The challenge we gave ourselves was to utilize only relatively simple indices and thresholds to further refine some or all of the existing Landsat 8 quality assessment procedure, and wherever possible to also maintain backward compatibility with previous Landsat missions.

As a first step, let’s explore how the Normalized Difference Water Index (NDWI), as described by McFeeters (1996), can be utilized to differentiate water from non-water.

To calculate NDWI in ENVI, we used Band Math (Toolbox > Band Ratio > Band Math) to implement the following equation (float(b3)-float(b5))/(float(b3)+float(b5)), where b3 is Band-3 (Green), b5 is Band-5 (NIR), and the float() operation is used to transform integers to floating point values and avoid byte overflow.

The NDWI output was visually inspected to develop thresholds based on known image and landscape features. Additionally, as with the QA band, rather than identify a single absolute threshold, three threshold values were used to indicate low, medium and high confidence levels whether water is present.

As a caveat at this stage, note that this analysis currently only incorporates two example test images, which is far from rigorous. Many more examples would need to be incorporated to perform thorough calibration and validation of the proposed index. It is also expected that developing a robust solution will entail integrating the different indices into a rule-based decision tree (e.g., if snow/ice or cloud, then not water).

Results of the NDWI analysis for water indicate the following: low confidence (NDWI ≥ 0.0), medium confidence (NDWI ≥ 0.06), and high confidence (NDWI ≥ 0.09).

Example 1: Lake Tahoe

This example illustrates output for a subset Landsat 8 scene of Lake Tahoe acquired on April 12, 2014 (LC80430332014102LGN00). Here we see improvement over the QA band water index, which exhibits significant confusion with vegetation. The NDWI output performs very well at the high confidence level, but includes some confusion with snow/ice and cloud at the low and medium confidence levels. We expect much of this confusion can be resolved once a decision tree is incorporated into the analysis.
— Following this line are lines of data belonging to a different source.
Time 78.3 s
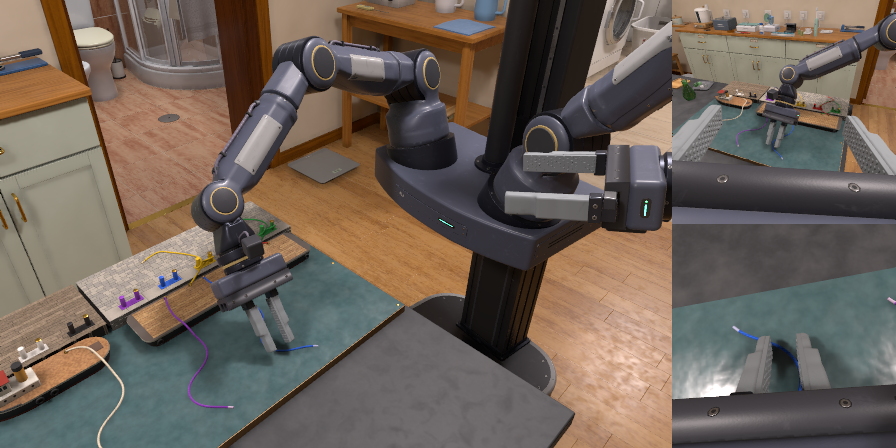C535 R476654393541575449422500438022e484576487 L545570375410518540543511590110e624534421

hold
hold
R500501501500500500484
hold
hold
Landsat8 Lake Tahoe Quality Assessment - Water

Example 2: Cape Canaveral

This example illustrates output for a subset Landsat 8 scene of Cape Canaveral acquired on October 21, 2013 (LC80160402013294LGN00). As with the previous example, there is significant improvement over the existing QA band water index. There is again some confusion with cloud at the low and medium confidence levels, but strong performance at the high confidence level. As a result, this output also shows promise as the foundation for further improvements using a decision tree.
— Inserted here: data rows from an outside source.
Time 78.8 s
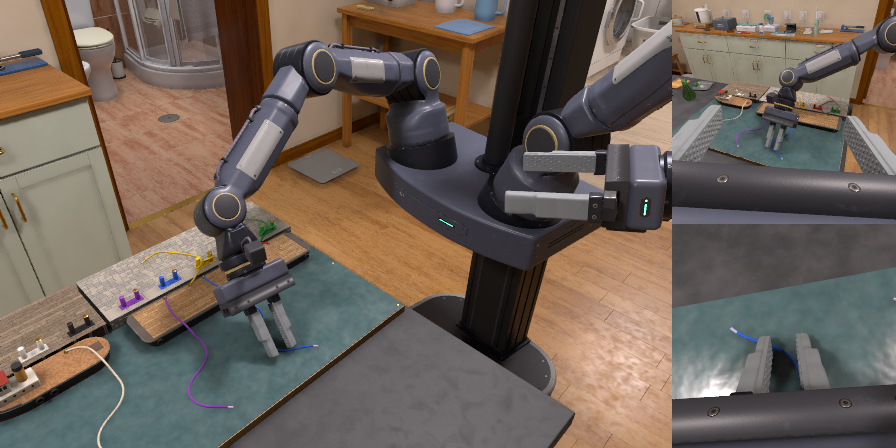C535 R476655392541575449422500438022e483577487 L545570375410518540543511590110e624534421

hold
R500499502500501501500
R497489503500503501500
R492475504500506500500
Landsat8 Cape Canaveral Quality Assessment - Water

We’ll continue to explore other enhancements in future posts. In the meantime, we’d love to hear your experiences working with Landsat quality assessment and welcome your suggestions and ideas.

– –

McFeeters, S. K. (1996). The use of the Normalized Difference Water Index (NDWI) in the delineation of open water features. International Journal of Remote Sensing, 17(7), 1425-1432.